Before diving into the process for saving a neural network, its worth covering some differences between the two versions. A big one for me is that the session-based interface was deprecated. Now, the default is eager execution mode. The tf.layers module is also gone, so one either has to use tf.nn directly or, the much better route in most cases, tf.keras. tf.variable_scope is also gone, so any code relying on it to share layer weights between networks will have to change.

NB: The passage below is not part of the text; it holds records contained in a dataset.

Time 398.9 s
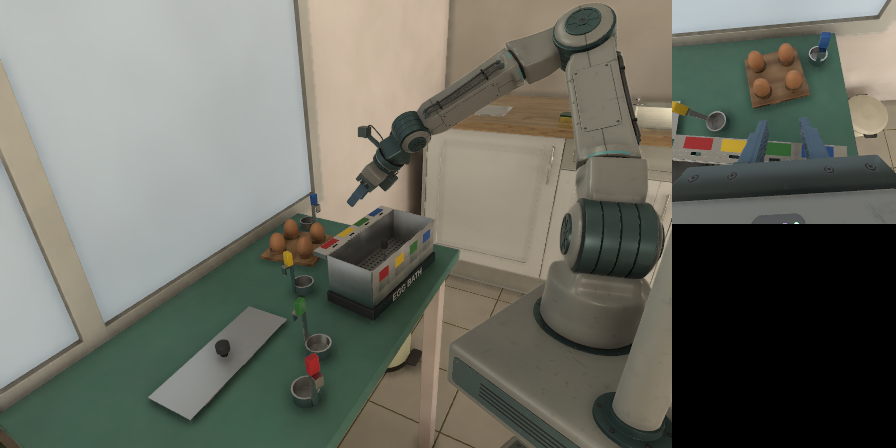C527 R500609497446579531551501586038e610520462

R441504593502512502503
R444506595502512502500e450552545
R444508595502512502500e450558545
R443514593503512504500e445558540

There is the official migration guide as well as this Colab notebook by François Chollet to help in getting started with TensorFlow 2.0.

With regards to saving TensorFlow computation graphs, the good news is that SavedModel is the one format that is supposed to be compatible with both version 1.x and 2.0. This even means that a SavedModel generated by TF 2.0 code should be usable in TF 1.x code, as long as it doesn’t use features that aren’t available in that earlier version.

How to save your network

I’ll only cover this briefly as the TensorFlow documentation has many examples. Firstly, tf.keras.Model supports saving networks either using Keras’s format with an HDF5 file, or the SavedModel format, as shown here in the documentation. The same function, tf.keras.Model.save gets used in both cases, the difference seems to depend on whether the file name ends in .h5 or not. If it does, you’re generating a Keras file, if it doesn’t, you’re using TensorFlow’s SavedModel. There’s also tf.saved_model.save, which is useful in combination with the tf.function decorator. For a Keras model, both are equivalent. However tf.saved_model.save is useful in cases where the model isn’t a Keras model, e.g. if it uses the tf.nn module. Now for the obligatory piece of code to show saving a model:

import tensorflow as tf
def create_model():
X = tf.keras.Input(shape=(10,), name='input')
h = tf.keras.layers.Dense(10, kernel_initializer=tf.constant_initializer(1), bias_initializer=tf.constant_initializer(1))(X)
y = tf.keras.layers.Dense(10, kernel_initializer=tf.constant_initializer(1), bias_initializer=tf.constant_initializer(1), name='output')(h)
model = tf.keras.models.Model(inputs=[X], outputs=[y])
return model
def run_model(model: tf.keras.Model):
output = model.predict(np.array([[1,2,3,4,5,6,7,8,9,10]]))
print(output)
if __name__ == "__main__":
model = create_model()
run_model(model)
tf.saved_model.save(model, './data/save_model_v2')
view raw tf_2.0_savedmodel.py hosted with ❤ by GitHub
A simple demo of TensorFlow 2’s SavedModel.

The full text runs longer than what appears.